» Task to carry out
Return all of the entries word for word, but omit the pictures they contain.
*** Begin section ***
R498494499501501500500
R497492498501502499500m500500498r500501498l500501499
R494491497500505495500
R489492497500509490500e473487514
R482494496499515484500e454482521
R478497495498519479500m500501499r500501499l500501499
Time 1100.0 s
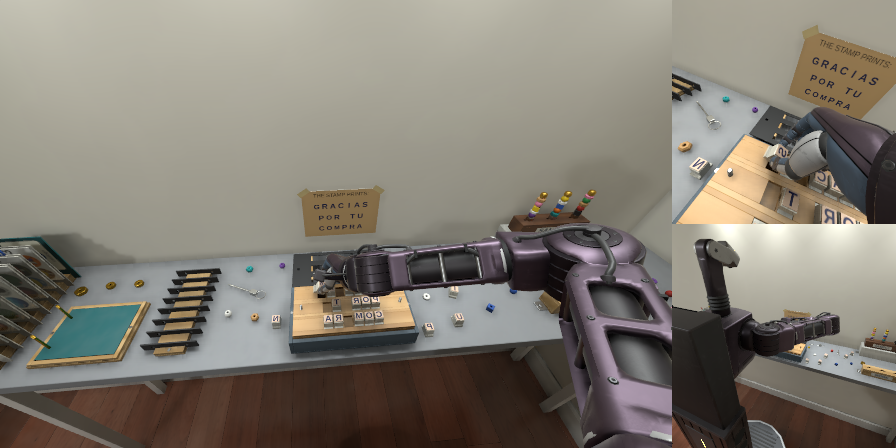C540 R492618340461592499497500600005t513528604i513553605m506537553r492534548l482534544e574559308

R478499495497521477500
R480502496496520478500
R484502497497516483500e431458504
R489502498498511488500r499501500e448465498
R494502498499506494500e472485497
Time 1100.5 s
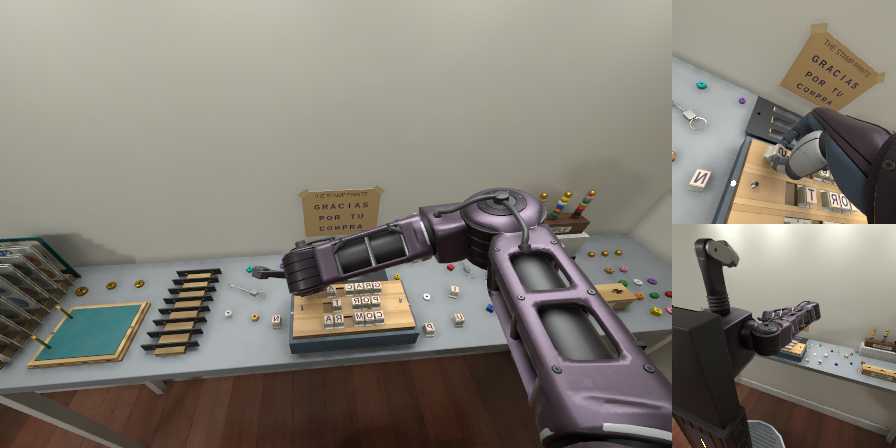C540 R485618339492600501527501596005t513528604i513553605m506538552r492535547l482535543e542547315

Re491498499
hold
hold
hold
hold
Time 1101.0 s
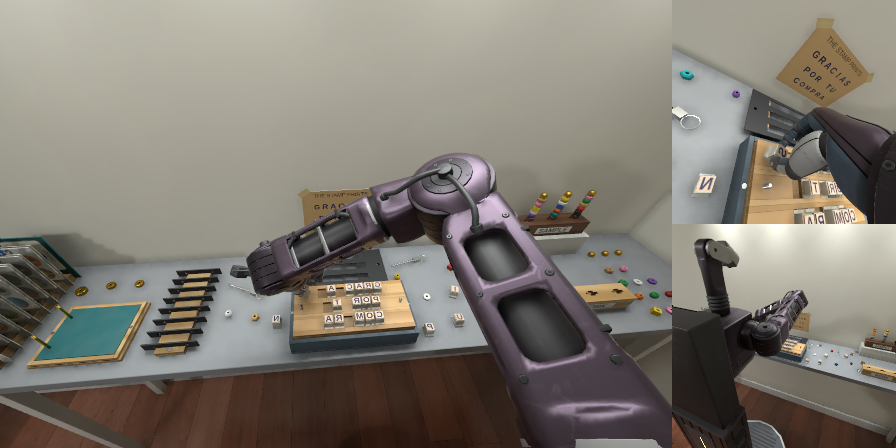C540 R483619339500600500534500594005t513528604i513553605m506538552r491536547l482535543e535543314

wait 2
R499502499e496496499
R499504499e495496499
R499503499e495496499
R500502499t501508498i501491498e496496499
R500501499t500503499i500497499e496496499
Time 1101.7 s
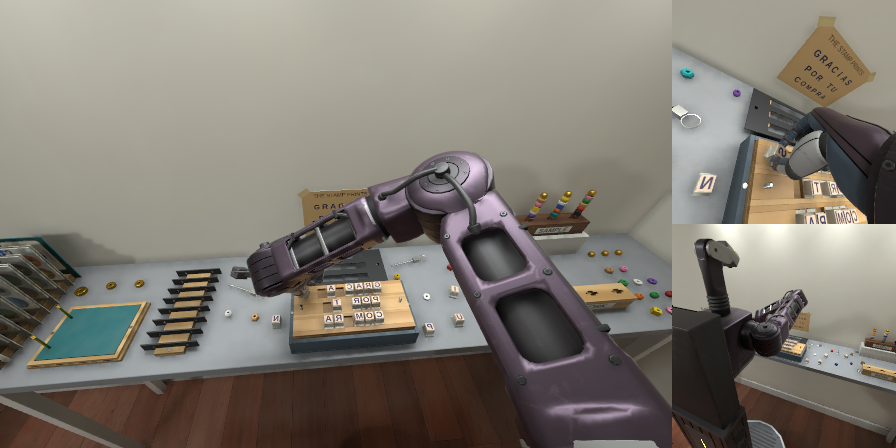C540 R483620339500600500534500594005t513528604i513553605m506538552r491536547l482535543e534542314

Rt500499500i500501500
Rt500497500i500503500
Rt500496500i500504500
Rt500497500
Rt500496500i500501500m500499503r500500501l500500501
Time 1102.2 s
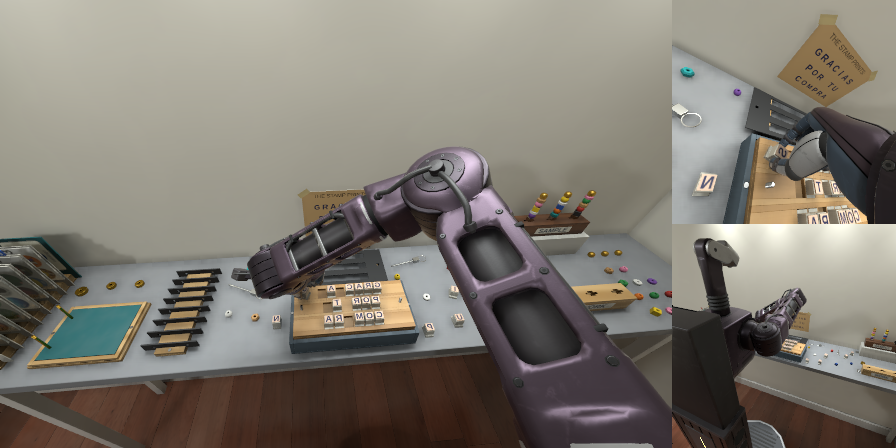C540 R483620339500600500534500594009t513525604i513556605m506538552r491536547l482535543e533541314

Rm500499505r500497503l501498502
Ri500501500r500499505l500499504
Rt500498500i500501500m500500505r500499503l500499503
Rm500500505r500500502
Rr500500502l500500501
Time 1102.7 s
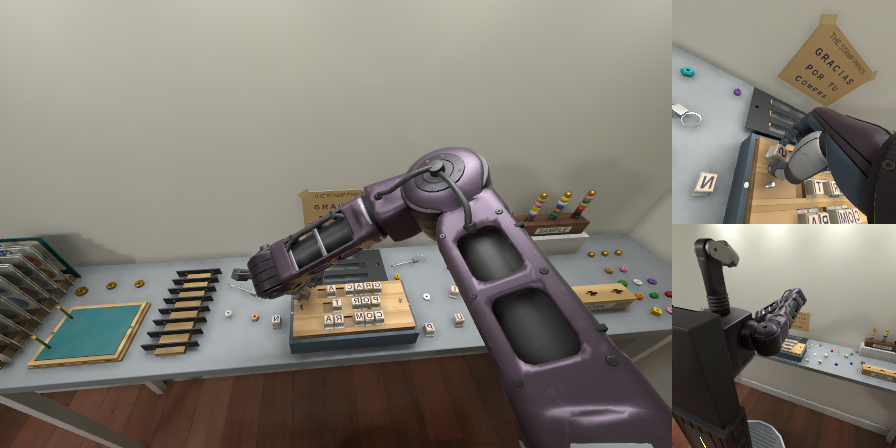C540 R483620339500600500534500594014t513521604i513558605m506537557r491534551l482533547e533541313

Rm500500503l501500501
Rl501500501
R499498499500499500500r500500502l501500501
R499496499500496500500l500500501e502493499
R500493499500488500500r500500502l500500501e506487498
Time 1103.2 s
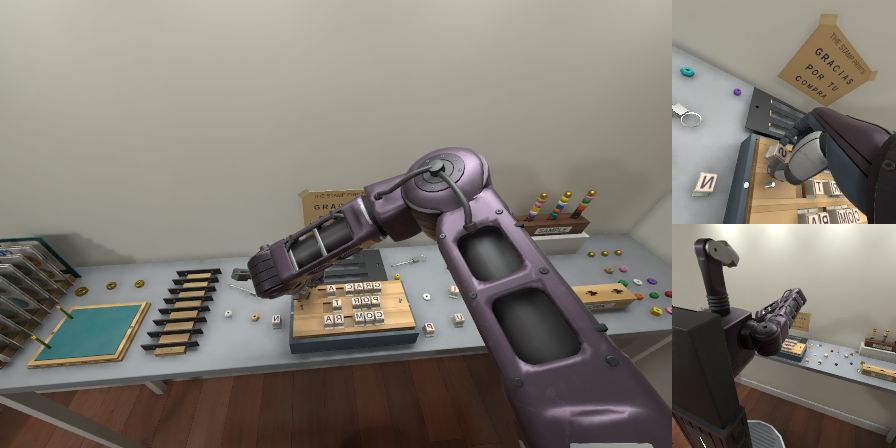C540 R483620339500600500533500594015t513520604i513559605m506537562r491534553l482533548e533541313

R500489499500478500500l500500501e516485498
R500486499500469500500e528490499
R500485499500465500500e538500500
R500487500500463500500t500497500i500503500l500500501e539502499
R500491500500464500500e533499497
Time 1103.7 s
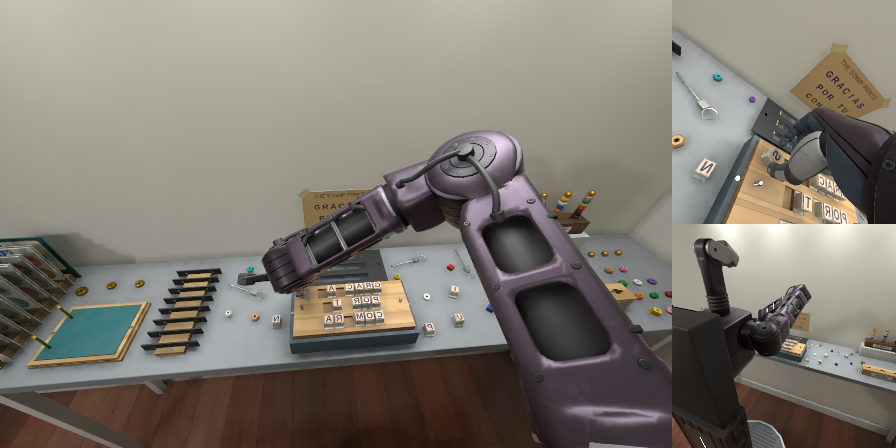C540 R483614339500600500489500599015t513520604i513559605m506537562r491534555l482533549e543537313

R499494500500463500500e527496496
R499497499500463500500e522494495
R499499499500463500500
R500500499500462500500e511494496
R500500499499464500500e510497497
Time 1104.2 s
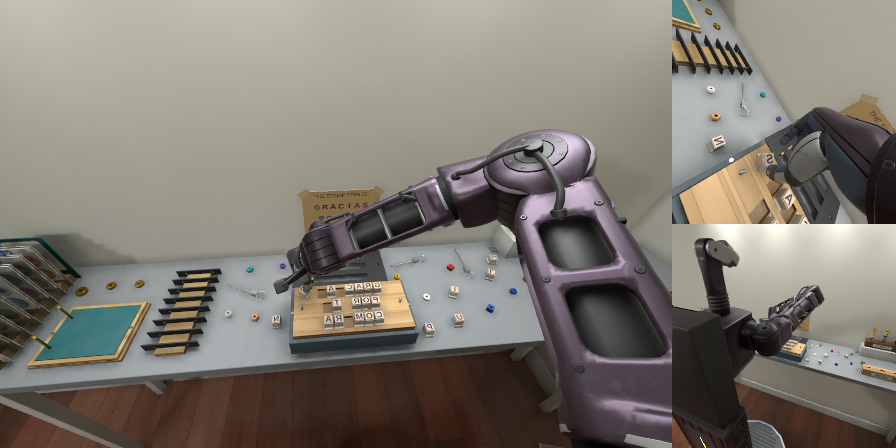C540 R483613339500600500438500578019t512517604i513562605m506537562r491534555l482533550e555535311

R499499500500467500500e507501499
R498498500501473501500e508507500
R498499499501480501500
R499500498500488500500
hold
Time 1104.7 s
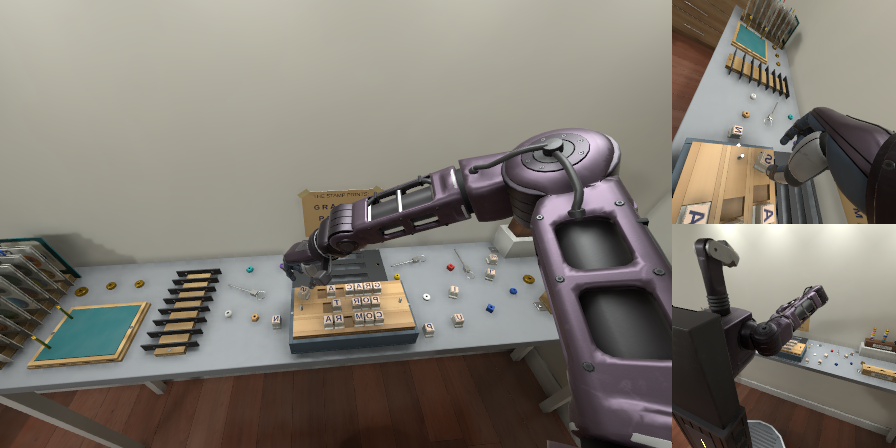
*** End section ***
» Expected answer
R498494499501501500500
R497492498501502499500m500500498r500501498l500501499
R494491497500505495500
R489492497500509490500e473487514
R482494496499515484500e454482521
R478497495498519479500m500501499r500501499l500501499
Time 1100.0 s
C540 R492618340461592499497500600005t513528604i513553605m506537553r492534548l482534544e574559308

R478499495497521477500
R480502496496520478500
R484502497497516483500e431458504
R489502498498511488500r499501500e448465498
R494502498499506494500e472485497
Time 1100.5 s
C540 R485618339492600501527501596005t513528604i513553605m506538552r492535547l482535543e542547315

Re491498499
hold
hold
hold
hold
Time 1101.0 s
C540 R483619339500600500534500594005t513528604i513553605m506538552r491536547l482535543e535543314

wait 2
R499502499e496496499
R499504499e495496499
R499503499e495496499
R500502499t501508498i501491498e496496499
R500501499t500503499i500497499e496496499
Time 1101.7 s
C540 R483620339500600500534500594005t513528604i513553605m506538552r491536547l482535543e534542314

Rt500499500i500501500
Rt500497500i500503500
Rt500496500i500504500
Rt500497500
Rt500496500i500501500m500499503r500500501l500500501
Time 1102.2 s
C540 R483620339500600500534500594009t513525604i513556605m506538552r491536547l482535543e533541314

Rm500499505r500497503l501498502
Ri500501500r500499505l500499504
Rt500498500i500501500m500500505r500499503l500499503
Rm500500505r500500502
Rr500500502l500500501
Time 1102.7 s
C540 R483620339500600500534500594014t513521604i513558605m506537557r491534551l482533547e533541313

Rm500500503l501500501
Rl501500501
R499498499500499500500r500500502l501500501
R499496499500496500500l500500501e502493499
R500493499500488500500r500500502l500500501e506487498
Time 1103.2 s
C540 R483620339500600500533500594015t513520604i513559605m506537562r491534553l482533548e533541313

R500489499500478500500l500500501e516485498
R500486499500469500500e528490499
R500485499500465500500e538500500
R500487500500463500500t500497500i500503500l500500501e539502499
R500491500500464500500e533499497
Time 1103.7 s
C540 R483614339500600500489500599015t513520604i513559605m506537562r491534555l482533549e543537313

R499494500500463500500e527496496
R499497499500463500500e522494495
R499499499500463500500
R500500499500462500500e511494496
R500500499499464500500e510497497
Time 1104.2 s
C540 R483613339500600500438500578019t512517604i513562605m506537562r491534555l482533550e555535311

R499499500500467500500e507501499
R498498500501473501500e508507500
R498499499501480501500
R499500498500488500500
hold
Time 1104.7 s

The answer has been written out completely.